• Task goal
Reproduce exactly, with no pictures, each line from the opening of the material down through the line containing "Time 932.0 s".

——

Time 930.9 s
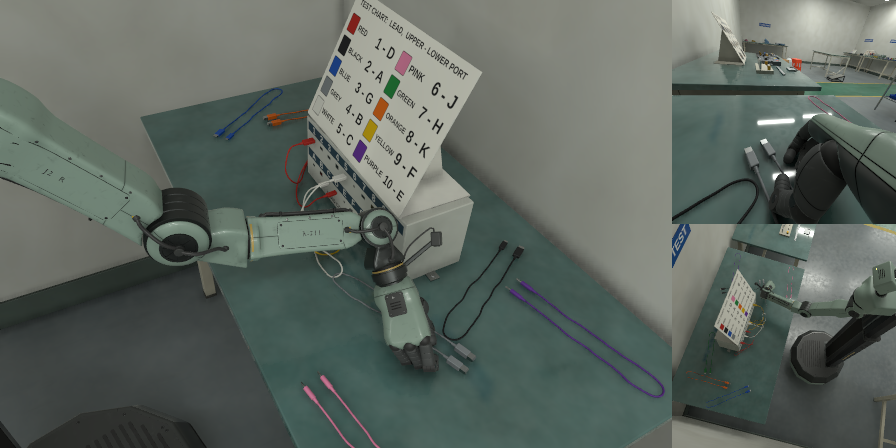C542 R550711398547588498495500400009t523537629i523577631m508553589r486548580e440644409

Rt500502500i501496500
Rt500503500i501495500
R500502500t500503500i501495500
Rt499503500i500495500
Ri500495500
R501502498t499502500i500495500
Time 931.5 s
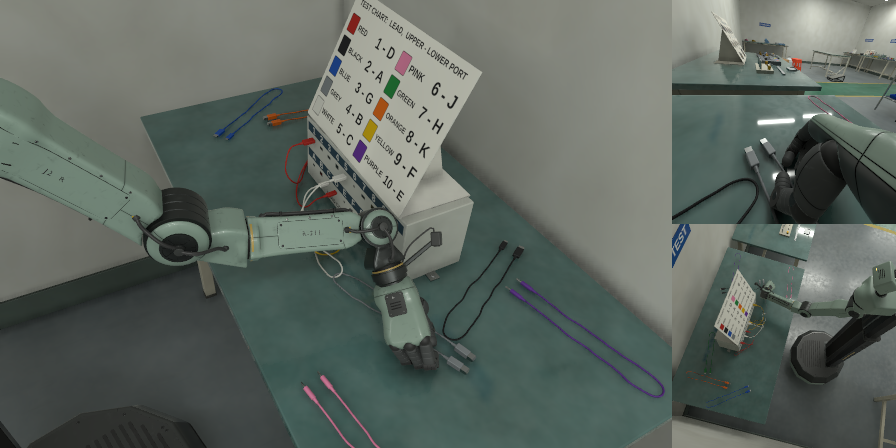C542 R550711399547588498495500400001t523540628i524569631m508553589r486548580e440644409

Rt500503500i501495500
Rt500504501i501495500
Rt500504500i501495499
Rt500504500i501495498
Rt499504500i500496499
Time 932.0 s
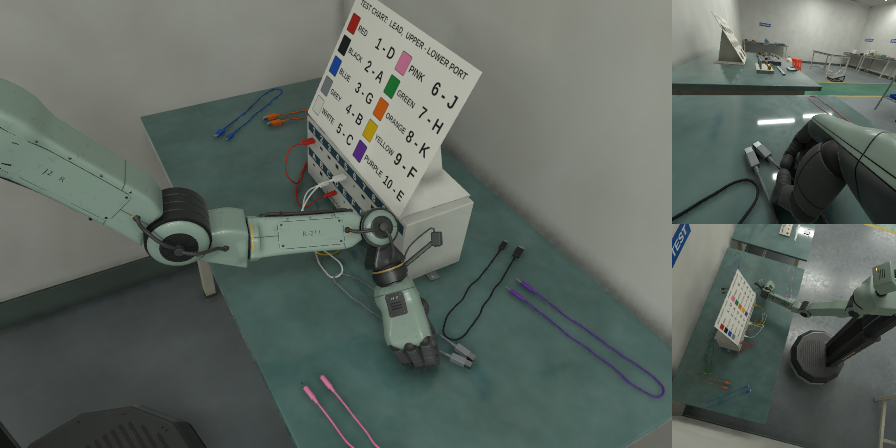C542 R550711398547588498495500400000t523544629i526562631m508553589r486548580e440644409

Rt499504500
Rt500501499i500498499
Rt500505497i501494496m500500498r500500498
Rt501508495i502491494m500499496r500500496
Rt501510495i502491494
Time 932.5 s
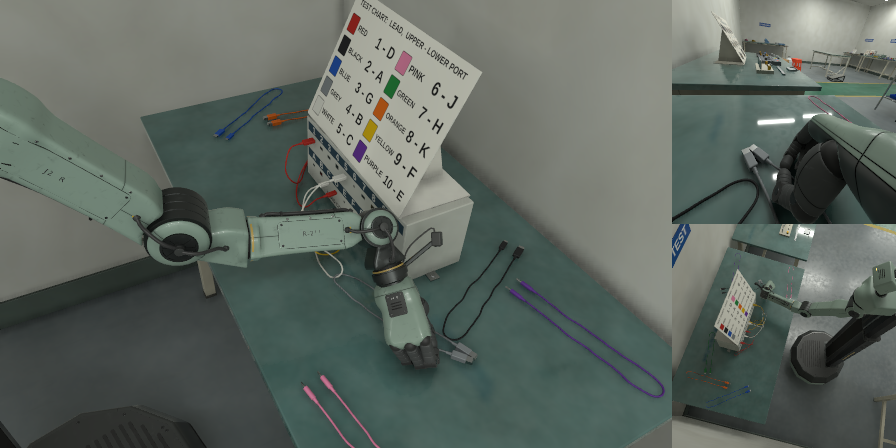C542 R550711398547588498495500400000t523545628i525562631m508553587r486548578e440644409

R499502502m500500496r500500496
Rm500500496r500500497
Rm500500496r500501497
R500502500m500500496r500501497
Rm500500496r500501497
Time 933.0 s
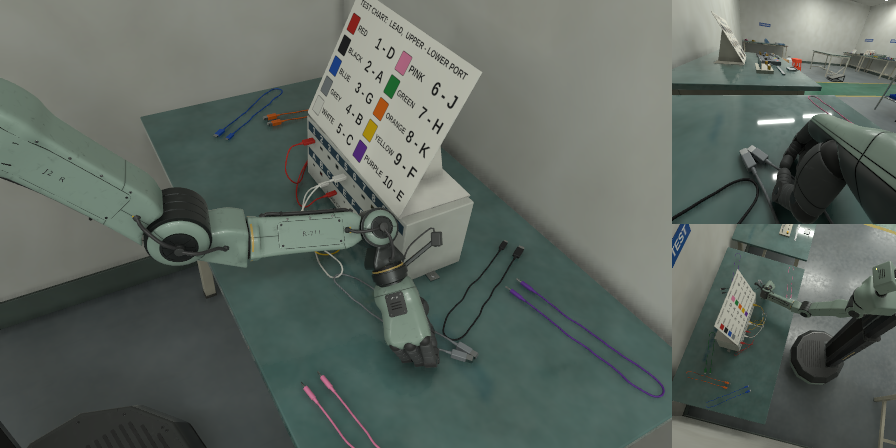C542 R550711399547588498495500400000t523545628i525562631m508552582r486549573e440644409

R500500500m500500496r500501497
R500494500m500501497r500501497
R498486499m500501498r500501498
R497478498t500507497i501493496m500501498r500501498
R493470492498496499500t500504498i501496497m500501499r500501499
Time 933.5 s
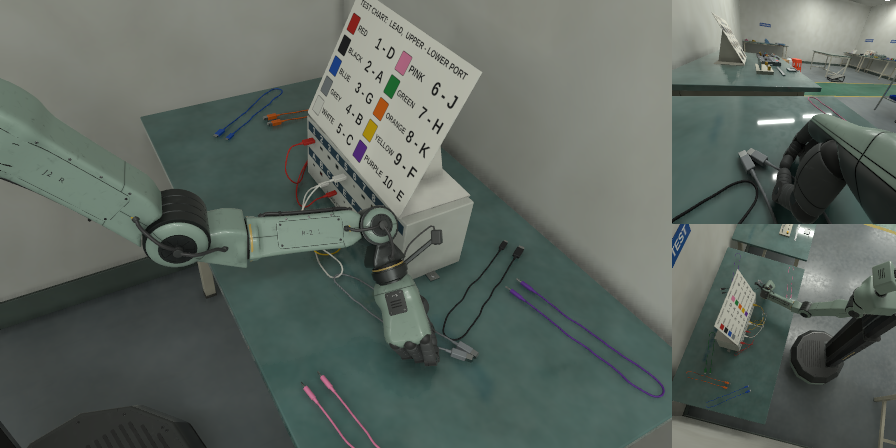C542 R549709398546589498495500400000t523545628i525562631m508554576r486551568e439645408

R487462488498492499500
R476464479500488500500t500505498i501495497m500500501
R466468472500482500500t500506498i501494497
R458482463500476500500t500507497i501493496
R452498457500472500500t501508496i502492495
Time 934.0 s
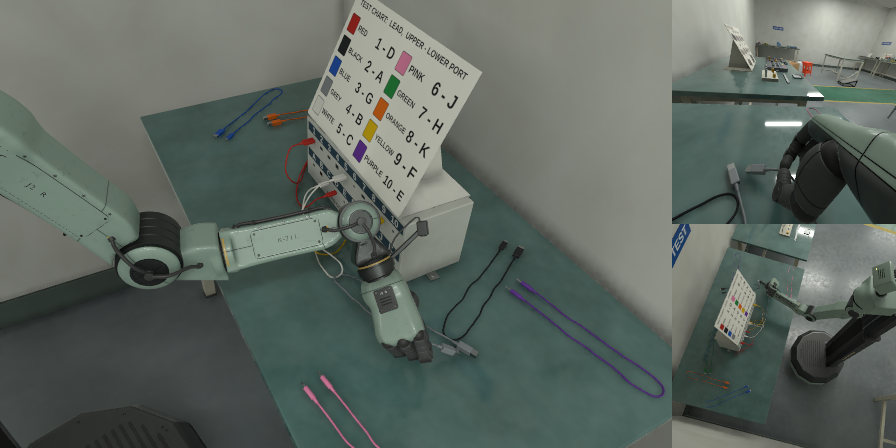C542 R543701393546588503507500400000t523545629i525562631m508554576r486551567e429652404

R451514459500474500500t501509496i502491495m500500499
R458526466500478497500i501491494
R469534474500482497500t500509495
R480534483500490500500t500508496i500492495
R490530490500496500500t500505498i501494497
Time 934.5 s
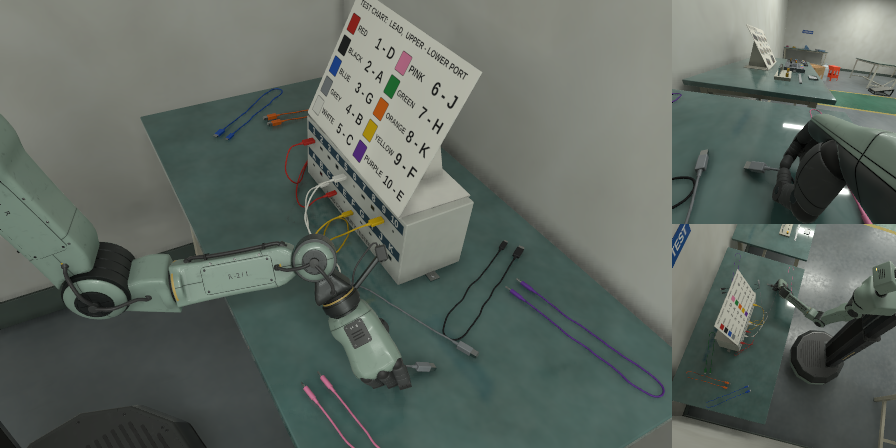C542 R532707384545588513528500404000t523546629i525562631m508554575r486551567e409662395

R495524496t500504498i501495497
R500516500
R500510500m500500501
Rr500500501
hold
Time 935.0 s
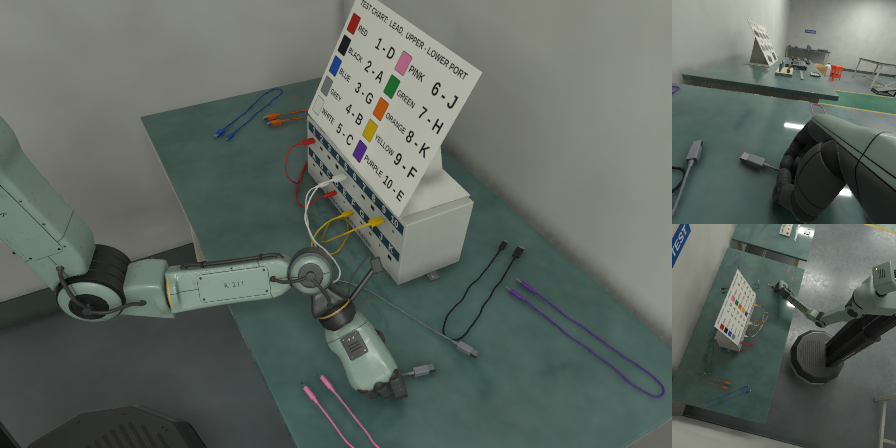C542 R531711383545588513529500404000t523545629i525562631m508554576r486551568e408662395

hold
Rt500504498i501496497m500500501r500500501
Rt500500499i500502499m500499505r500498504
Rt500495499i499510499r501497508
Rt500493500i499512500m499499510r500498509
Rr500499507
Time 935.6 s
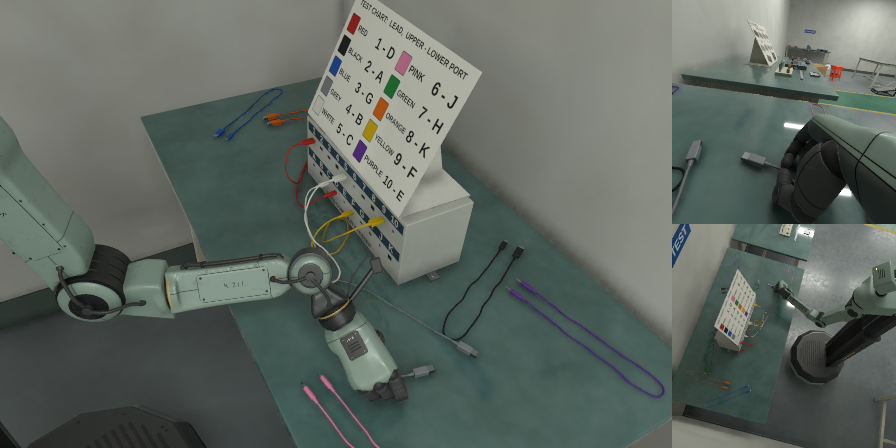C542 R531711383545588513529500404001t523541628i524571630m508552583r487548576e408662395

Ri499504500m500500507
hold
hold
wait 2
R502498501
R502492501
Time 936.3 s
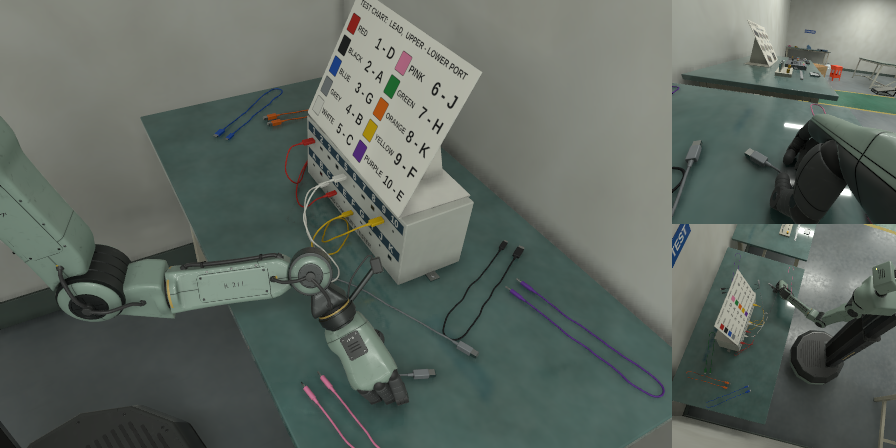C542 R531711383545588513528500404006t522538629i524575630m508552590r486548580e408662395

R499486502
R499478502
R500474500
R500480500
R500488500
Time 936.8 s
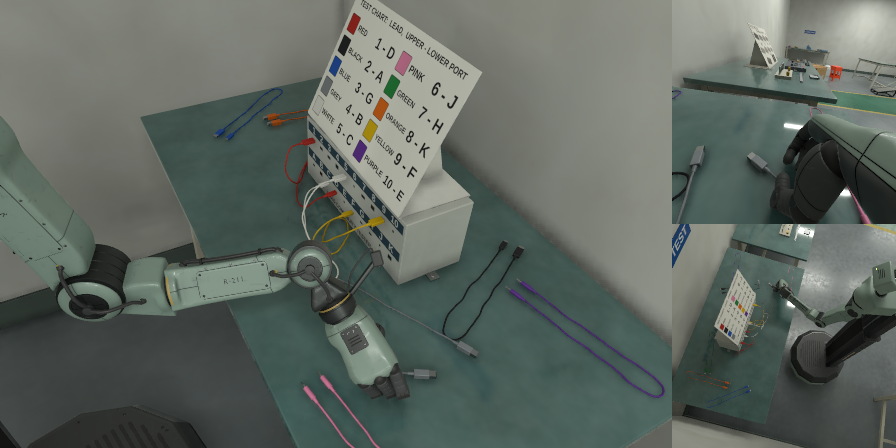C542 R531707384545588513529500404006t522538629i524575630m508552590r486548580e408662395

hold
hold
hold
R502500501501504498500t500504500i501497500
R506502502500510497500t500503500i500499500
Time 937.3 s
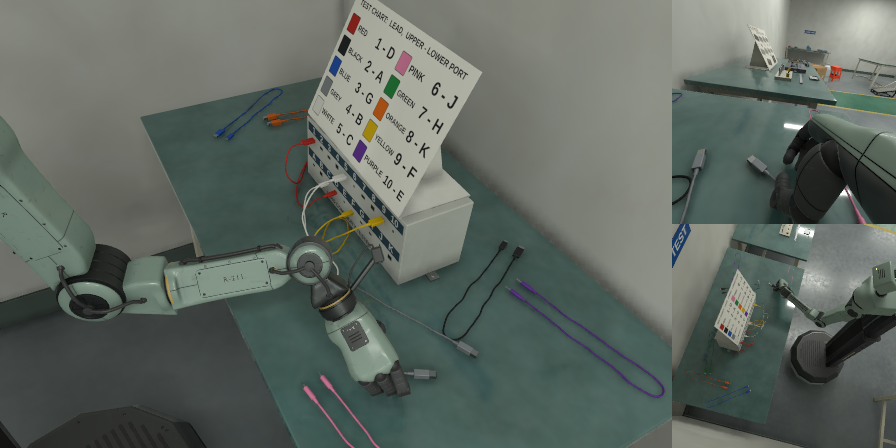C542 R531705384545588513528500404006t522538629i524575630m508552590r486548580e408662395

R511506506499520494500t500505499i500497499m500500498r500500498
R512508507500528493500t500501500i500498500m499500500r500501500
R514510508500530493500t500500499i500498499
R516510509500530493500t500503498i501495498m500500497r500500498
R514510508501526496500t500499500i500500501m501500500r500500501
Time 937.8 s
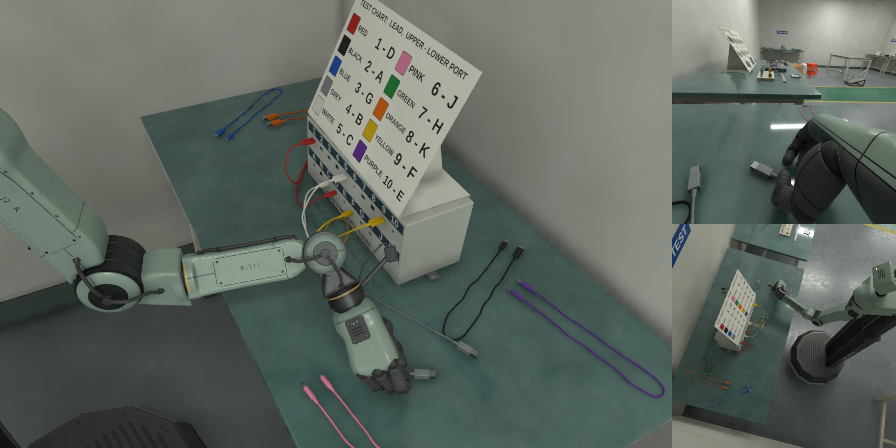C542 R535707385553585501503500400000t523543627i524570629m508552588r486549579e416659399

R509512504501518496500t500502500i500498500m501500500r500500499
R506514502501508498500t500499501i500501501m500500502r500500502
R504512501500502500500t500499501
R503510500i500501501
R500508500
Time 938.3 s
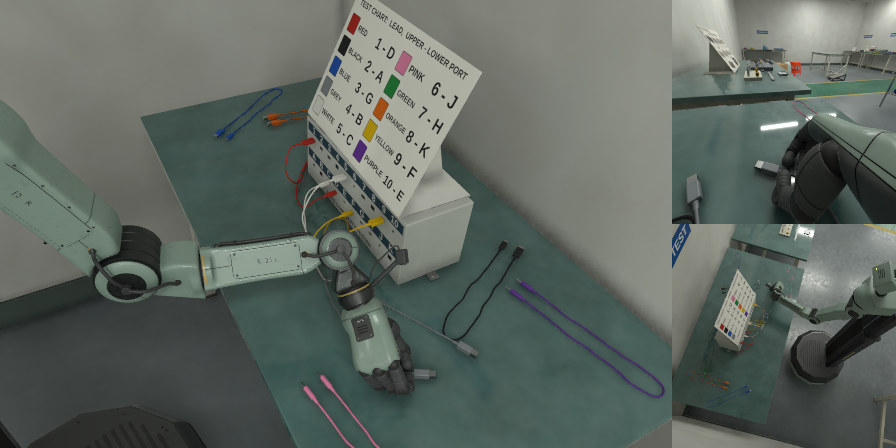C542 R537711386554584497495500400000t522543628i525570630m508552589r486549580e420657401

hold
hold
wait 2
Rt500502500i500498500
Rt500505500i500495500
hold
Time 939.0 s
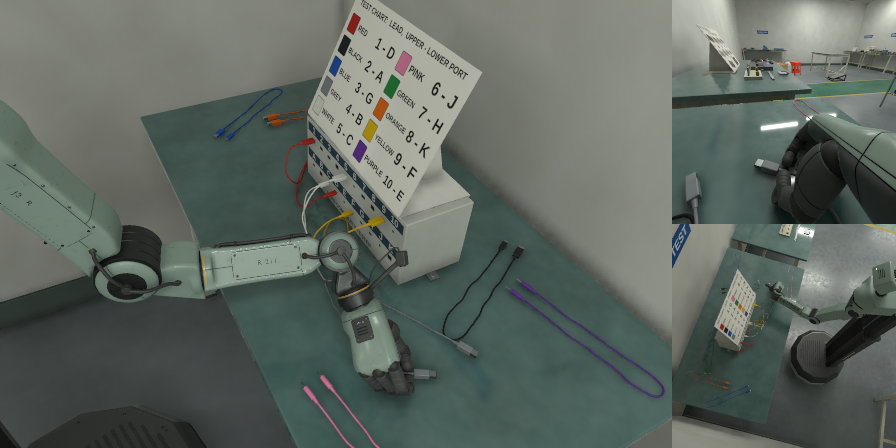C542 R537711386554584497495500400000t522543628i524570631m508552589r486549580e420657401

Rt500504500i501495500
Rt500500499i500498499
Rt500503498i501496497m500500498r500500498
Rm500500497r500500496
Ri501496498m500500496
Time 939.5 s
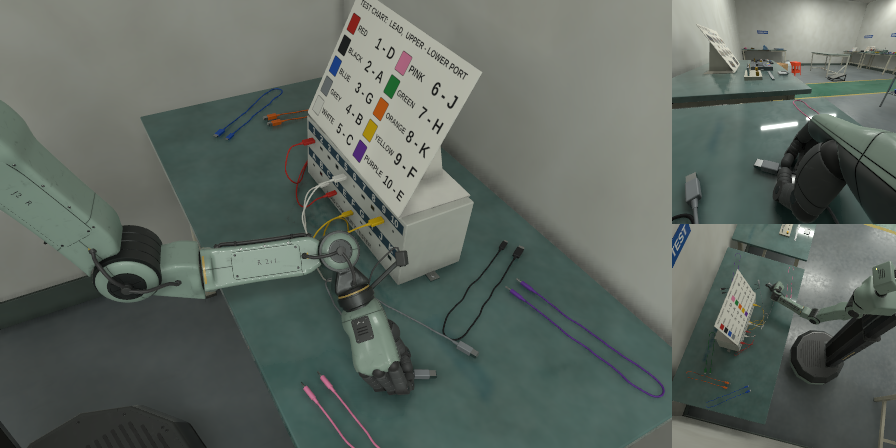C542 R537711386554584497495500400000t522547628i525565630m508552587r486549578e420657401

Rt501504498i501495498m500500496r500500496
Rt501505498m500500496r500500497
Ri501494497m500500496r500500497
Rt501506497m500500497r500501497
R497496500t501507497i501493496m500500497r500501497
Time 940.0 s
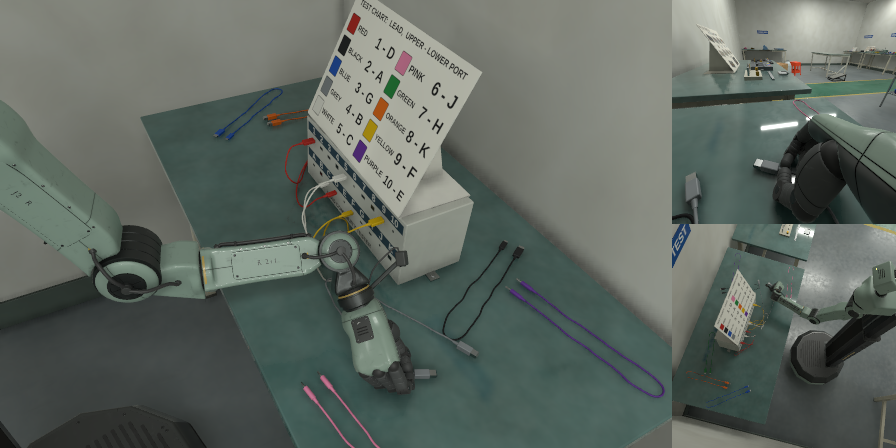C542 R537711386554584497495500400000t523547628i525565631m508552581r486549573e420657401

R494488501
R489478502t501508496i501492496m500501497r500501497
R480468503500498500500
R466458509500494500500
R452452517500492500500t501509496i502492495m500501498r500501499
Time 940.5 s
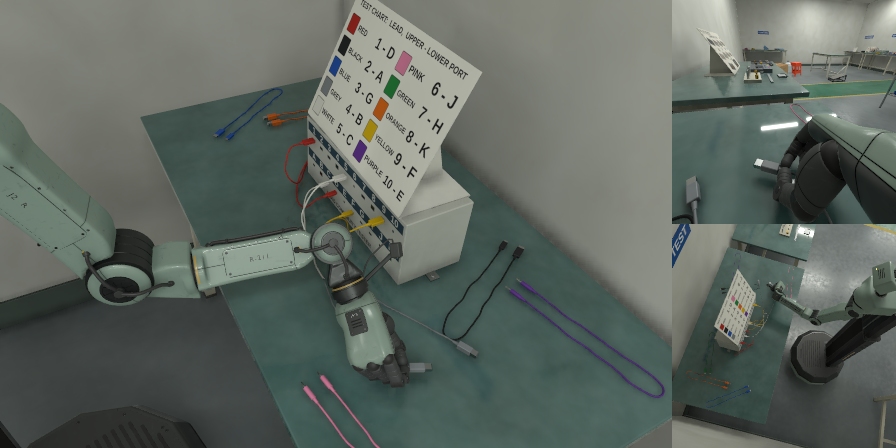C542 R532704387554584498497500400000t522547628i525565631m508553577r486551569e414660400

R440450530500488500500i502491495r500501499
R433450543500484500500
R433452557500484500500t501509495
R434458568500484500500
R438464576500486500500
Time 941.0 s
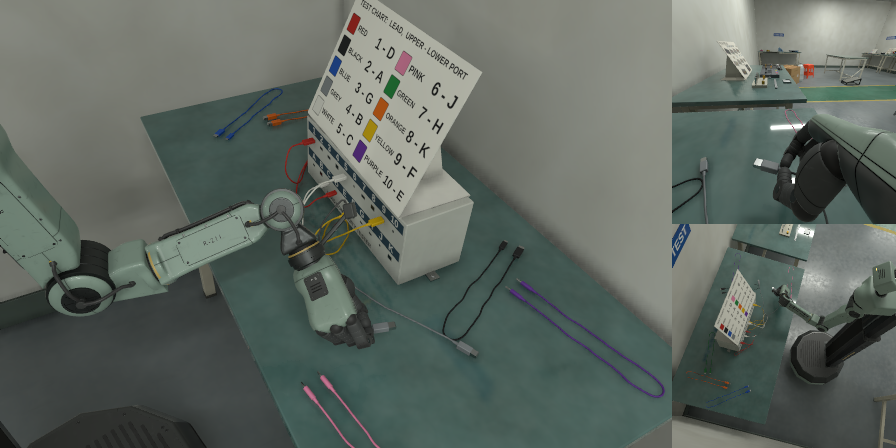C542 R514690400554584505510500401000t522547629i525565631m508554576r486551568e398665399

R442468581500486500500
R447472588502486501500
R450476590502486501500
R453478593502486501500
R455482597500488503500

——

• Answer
Time 930.9 s
C542 R550711398547588498495500400009t523537629i523577631m508553589r486548580e440644409

Rt500502500i501496500
Rt500503500i501495500
R500502500t500503500i501495500
Rt499503500i500495500
Ri500495500
R501502498t499502500i500495500
Time 931.5 s
C542 R550711399547588498495500400001t523540628i524569631m508553589r486548580e440644409

Rt500503500i501495500
Rt500504501i501495500
Rt500504500i501495499
Rt500504500i501495498
Rt499504500i500496499
Time 932.0 s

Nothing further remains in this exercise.